I run the demo of CNM (https://flowmodelingcontrol.github.io/flowtorch-docs/1.1/notebooks/cnm_cylinder.html) and some segmentation fault error comes up:

[1]    14357 segmentation fault  python3 03-cnm.py

Maybe the problem is recorded in https://github.com/FlowModelingControl/flowtorch/issues/26. And my dataset is minimal dataset.

AndreWeiner commented 2 years ago

Hi @jacktang, thanks for bringing up this issue. It would be helpful if you could provide some more details since I can't reproduce the error on my system. If you execute the notebook cell-by-cell, in which cell does the seg-fault happen? Can you also provide the installed versions of NumPy and ScikitLearn? E.g.:

>>> import numpy
>>> import sklearn
>>> numpy.__version__
1.22.3
>>> sklearn.__version__
1.1.2

Edit: yes, the problem is related to the minimal dataset. Most tutorials require the full dataset.

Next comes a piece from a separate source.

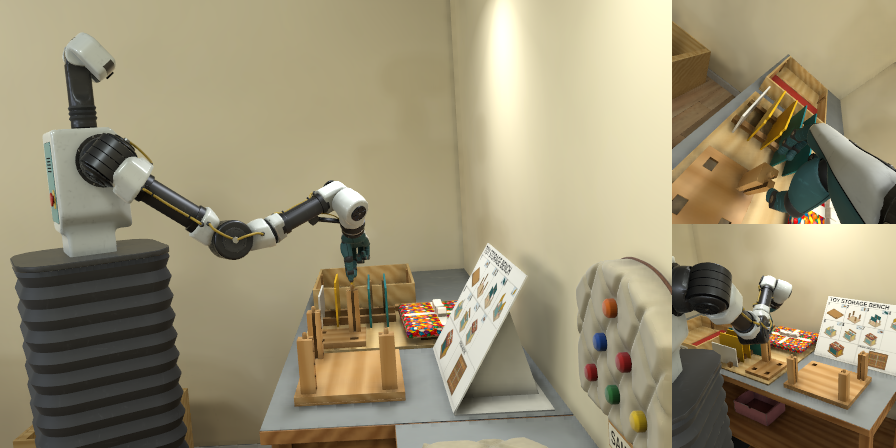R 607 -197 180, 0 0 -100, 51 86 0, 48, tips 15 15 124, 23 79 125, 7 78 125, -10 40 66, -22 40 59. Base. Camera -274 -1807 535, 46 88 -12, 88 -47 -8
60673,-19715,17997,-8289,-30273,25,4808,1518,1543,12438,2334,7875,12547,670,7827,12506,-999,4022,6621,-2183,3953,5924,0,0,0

The minimal dataset is only for unit testing.

Best, Andre

jacktang commented 2 years ago
>>> numpy.__version__
1.22.4
>>> sklearn.__version__
1.1.2

my OS is macOS Monterey 12.5.1

AndreWeiner commented 2 years ago

As mentioned above, you will have to download the full dataset to make the tutorial work. Nonetheless, there should be a warning/exception due to insufficient data to avoid the seg fault. Best, Andre

jacktang commented 2 years ago

Hello @AndreWeiner, I located the statement of causing segentation fault: https://github.com/FlowModelingControl/flowtorch/blob/main/flowtorch/rom/cnm.py#L106

      self._cluster = KMeans(n_clusters, **cluster_config).fit(
           reduced_state.T.numpy()  # batch dimension comes first in Scikit-Learn
        )

And the related issue on sklearn package: https://github.com/scikit-learn/scikit-learn/issues/23574

AndreWeiner commented 2 years ago

Hi @jacktang, thank you for digging into this. It appears to be a problem related to OpenMP and Blas on MacOS. Maybe an update can solve the problem:

python3 -m pip install --upgrade pip
pip3 install -U threadpoolctl scikit-learn

Not sure if the commands work out-of-the-box since I never used a Mac. Another workaround would be using a virtual environment created with, e.g., conda or venv. Cheers

jacktang commented 2 years ago

@AndreWeiner Thanks! I've gave up and switched to linux box 🥲, and it worked fine.